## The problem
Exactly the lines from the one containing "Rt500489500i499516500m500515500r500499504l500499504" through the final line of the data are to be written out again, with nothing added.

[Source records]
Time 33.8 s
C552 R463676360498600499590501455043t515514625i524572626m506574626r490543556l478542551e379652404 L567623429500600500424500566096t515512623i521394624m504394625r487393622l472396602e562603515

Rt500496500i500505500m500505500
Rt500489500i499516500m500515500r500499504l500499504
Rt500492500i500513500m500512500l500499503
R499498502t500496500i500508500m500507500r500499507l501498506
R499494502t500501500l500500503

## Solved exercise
Rt500489500i499516500m500515500r500499504l500499504
Rt500492500i500513500m500512500l500499503
R499498502t500496500i500508500m500507500r500499507l501498506
R499494502t500501500l500500503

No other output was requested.